OofP: I got a big kick out of the last line
of the first chapter:
‘P.P.S. The girls in Sriram’s apartment were not call girls. They were
from his neighbouring flat.’
It made me laugh because that is
exactly the kind of detail that I will share with friends if we are discussing
one of my more ‘lightly’ fictionalised works. Your stories are generally told
in the first person, and the narrators of your stories are frequently writers
who share some of the details of your public biography and, in some cases, even
your initials.
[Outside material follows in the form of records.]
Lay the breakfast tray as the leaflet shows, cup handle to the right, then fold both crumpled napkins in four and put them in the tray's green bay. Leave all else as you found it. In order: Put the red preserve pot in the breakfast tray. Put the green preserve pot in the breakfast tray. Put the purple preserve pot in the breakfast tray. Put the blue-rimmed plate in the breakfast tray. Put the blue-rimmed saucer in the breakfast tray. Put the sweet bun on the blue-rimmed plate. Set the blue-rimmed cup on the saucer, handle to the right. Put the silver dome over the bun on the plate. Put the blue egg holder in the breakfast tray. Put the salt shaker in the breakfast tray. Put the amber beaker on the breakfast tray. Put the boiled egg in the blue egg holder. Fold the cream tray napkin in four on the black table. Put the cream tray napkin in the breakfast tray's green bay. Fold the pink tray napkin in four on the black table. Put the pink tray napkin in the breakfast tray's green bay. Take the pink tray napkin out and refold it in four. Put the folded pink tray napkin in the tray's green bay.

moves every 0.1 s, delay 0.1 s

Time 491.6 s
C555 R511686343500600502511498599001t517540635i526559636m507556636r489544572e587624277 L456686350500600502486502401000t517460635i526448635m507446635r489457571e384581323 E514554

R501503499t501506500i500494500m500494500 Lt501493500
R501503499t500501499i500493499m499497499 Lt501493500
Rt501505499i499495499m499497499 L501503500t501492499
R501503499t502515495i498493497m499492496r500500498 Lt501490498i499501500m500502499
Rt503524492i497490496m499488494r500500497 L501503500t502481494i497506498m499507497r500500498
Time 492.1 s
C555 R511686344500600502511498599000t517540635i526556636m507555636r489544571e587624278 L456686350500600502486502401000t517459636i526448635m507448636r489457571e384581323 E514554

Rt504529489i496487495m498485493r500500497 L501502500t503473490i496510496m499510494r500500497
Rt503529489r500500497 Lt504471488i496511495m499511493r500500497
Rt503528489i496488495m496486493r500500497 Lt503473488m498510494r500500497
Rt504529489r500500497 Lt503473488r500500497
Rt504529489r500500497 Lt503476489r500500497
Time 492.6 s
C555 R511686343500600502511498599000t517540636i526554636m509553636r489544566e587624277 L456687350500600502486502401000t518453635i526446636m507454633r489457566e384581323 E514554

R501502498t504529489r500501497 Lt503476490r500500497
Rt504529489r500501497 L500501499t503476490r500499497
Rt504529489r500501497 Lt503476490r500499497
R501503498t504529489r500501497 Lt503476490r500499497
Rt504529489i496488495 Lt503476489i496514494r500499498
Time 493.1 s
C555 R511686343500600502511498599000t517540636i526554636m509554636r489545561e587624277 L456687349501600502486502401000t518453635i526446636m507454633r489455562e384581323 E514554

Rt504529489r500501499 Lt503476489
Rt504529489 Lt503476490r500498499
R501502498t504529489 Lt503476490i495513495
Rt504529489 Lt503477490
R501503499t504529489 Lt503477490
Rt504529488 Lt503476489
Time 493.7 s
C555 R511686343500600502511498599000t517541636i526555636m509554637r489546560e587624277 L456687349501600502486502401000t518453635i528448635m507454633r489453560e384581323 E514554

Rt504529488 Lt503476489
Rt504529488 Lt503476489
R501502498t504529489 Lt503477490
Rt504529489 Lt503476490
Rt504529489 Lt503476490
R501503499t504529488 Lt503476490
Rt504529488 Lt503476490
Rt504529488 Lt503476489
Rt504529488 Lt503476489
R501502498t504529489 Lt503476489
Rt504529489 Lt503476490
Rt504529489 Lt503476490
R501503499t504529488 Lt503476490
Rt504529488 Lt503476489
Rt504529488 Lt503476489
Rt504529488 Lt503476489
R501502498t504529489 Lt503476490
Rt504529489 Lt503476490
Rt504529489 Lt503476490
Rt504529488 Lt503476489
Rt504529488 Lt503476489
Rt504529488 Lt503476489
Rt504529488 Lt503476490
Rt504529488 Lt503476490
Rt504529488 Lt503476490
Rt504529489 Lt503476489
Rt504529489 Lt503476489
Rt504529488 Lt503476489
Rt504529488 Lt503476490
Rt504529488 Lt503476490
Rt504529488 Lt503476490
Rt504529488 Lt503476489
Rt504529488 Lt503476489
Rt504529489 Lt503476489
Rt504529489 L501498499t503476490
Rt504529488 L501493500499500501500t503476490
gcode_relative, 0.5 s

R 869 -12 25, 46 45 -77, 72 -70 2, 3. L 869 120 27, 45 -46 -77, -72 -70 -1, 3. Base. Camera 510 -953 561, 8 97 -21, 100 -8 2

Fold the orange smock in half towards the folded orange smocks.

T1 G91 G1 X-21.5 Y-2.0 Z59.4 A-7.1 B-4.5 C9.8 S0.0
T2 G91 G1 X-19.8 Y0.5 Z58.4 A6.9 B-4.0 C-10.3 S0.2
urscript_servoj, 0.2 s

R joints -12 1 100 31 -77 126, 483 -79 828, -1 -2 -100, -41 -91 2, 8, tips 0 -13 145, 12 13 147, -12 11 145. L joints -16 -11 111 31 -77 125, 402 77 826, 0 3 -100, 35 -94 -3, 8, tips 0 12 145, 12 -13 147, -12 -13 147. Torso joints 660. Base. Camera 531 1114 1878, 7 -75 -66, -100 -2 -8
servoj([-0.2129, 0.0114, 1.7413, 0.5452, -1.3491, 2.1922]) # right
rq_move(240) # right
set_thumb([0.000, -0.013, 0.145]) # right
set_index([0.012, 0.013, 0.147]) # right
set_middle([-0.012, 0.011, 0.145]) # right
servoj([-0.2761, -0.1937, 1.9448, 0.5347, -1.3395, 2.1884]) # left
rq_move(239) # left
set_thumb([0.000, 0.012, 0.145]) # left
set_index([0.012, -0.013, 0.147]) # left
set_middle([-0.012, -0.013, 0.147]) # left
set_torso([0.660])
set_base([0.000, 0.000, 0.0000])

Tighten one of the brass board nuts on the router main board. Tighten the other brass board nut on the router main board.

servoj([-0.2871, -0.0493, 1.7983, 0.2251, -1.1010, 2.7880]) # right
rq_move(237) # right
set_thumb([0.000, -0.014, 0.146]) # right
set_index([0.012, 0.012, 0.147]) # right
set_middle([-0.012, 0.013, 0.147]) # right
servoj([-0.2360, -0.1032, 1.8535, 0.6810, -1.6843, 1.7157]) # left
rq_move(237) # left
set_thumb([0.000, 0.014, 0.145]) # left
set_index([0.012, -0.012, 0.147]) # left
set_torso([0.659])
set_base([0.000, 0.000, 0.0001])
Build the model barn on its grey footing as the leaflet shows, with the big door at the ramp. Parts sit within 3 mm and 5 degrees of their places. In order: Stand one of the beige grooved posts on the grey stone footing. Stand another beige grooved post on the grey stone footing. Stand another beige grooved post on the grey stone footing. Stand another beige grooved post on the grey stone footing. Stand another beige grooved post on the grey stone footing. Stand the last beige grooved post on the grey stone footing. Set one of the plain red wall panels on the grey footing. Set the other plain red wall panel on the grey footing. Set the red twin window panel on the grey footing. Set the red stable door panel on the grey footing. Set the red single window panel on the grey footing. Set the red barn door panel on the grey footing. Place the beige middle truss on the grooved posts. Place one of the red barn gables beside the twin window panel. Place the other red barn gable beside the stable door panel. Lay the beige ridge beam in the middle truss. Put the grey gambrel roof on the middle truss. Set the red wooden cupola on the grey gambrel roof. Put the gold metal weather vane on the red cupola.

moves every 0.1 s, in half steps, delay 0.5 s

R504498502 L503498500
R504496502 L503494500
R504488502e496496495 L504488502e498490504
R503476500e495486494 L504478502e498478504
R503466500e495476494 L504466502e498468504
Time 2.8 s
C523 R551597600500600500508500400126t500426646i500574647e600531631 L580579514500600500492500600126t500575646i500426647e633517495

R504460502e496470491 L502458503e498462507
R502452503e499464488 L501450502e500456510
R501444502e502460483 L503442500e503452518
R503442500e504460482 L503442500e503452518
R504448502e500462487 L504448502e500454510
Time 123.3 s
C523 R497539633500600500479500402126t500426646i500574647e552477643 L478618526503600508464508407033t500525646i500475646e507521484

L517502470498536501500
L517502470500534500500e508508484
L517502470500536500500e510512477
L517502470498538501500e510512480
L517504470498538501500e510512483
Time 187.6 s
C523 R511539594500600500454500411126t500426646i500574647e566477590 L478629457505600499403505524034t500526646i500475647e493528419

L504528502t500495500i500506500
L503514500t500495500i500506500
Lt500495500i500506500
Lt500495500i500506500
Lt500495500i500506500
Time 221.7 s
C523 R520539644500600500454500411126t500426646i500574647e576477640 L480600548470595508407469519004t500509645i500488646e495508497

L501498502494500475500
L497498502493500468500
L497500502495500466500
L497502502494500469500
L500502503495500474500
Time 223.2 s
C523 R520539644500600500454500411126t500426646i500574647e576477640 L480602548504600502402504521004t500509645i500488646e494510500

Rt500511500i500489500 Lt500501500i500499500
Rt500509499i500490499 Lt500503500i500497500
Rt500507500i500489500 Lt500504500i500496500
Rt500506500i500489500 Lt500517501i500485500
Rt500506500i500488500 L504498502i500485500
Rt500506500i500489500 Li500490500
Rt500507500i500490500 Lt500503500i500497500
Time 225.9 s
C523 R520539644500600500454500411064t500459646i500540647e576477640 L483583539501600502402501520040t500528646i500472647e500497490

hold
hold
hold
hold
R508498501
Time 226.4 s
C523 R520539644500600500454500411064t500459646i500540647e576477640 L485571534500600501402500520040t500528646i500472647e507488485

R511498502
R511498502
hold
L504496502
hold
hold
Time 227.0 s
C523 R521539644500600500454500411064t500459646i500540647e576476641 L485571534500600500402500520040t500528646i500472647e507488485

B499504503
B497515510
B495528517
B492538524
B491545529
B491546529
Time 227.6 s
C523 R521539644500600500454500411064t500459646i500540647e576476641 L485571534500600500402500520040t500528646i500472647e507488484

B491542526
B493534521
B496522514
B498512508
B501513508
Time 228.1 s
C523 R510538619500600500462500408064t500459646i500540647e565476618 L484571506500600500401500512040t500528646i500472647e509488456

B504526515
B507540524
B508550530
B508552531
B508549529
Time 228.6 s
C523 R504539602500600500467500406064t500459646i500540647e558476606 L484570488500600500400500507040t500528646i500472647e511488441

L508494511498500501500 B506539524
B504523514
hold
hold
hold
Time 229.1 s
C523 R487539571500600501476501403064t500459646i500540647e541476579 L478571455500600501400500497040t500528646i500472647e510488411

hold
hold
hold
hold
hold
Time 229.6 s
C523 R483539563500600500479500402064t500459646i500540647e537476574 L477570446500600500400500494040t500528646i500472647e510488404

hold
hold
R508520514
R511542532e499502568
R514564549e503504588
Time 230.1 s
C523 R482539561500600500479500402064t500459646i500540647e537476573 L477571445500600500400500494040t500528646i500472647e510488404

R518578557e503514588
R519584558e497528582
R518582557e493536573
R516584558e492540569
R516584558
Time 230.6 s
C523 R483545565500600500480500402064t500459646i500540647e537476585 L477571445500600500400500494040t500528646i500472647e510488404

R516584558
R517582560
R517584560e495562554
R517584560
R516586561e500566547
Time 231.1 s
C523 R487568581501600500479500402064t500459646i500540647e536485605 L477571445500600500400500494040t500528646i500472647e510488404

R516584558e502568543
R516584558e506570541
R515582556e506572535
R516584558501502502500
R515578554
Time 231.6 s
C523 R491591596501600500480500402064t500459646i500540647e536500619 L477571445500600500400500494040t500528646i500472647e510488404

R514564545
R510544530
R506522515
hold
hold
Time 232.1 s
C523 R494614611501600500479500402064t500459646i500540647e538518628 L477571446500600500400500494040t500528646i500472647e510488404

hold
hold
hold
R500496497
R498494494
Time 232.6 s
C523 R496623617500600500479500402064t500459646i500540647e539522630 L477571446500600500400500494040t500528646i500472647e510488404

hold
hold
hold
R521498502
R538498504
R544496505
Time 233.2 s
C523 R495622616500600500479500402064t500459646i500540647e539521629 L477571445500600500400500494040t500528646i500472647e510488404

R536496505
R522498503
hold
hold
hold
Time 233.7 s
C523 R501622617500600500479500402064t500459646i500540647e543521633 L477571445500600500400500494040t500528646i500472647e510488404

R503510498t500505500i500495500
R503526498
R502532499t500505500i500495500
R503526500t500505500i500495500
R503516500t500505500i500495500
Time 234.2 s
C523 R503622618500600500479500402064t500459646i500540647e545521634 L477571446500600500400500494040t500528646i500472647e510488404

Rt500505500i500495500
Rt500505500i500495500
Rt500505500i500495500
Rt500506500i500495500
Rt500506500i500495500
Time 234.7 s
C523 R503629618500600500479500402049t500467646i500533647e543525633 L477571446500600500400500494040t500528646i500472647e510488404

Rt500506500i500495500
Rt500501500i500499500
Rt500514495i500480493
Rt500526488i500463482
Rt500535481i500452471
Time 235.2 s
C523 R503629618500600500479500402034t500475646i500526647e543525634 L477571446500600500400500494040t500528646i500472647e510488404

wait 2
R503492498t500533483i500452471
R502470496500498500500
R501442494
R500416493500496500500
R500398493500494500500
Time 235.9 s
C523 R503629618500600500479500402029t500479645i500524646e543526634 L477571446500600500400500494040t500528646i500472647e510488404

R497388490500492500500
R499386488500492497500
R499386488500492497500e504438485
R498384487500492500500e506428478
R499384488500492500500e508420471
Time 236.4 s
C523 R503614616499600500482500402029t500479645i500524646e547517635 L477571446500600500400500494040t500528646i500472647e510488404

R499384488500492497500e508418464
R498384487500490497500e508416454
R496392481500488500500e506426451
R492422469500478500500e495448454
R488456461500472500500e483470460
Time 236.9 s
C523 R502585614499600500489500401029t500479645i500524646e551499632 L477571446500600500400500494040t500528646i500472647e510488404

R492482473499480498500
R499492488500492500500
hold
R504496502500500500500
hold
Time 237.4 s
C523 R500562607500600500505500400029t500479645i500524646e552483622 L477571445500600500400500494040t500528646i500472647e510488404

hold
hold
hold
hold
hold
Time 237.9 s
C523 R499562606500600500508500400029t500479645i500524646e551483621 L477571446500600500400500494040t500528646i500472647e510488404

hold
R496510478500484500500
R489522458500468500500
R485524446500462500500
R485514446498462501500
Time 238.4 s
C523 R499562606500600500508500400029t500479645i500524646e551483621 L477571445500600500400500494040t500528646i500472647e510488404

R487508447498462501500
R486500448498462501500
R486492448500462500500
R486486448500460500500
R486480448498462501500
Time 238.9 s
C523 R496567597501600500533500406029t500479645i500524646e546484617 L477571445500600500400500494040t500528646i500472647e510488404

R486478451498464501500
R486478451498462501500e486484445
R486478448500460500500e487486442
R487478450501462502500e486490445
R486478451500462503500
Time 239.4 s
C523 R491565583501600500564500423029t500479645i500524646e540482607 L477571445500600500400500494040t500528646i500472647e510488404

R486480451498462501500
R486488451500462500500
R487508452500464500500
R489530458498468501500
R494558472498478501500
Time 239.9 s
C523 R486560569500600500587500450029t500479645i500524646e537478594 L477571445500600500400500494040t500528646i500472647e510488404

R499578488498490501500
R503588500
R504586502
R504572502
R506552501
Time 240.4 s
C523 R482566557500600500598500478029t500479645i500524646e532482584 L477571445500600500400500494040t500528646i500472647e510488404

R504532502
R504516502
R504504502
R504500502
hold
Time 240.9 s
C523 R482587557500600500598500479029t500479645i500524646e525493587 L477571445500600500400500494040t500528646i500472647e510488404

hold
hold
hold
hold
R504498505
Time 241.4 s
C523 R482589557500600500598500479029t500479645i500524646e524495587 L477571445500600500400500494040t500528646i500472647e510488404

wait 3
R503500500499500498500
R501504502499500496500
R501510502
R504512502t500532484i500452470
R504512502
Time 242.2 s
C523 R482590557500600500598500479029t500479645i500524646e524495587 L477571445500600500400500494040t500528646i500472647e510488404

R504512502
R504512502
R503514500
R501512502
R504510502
If it’s not too personal, could you share some of the
similarities and differences between you as a person and your narrators as
characters, and how you manage that distance and overlap for inspiration and
for creative effect?
TS: My narrator-protagonists are definitely more given
to melancholy than I am, especially in situations they share with me. They also
have less control over their lives than I have, which I guess is a derivative
of their being pathetic. They are sadder than I was in the same situations.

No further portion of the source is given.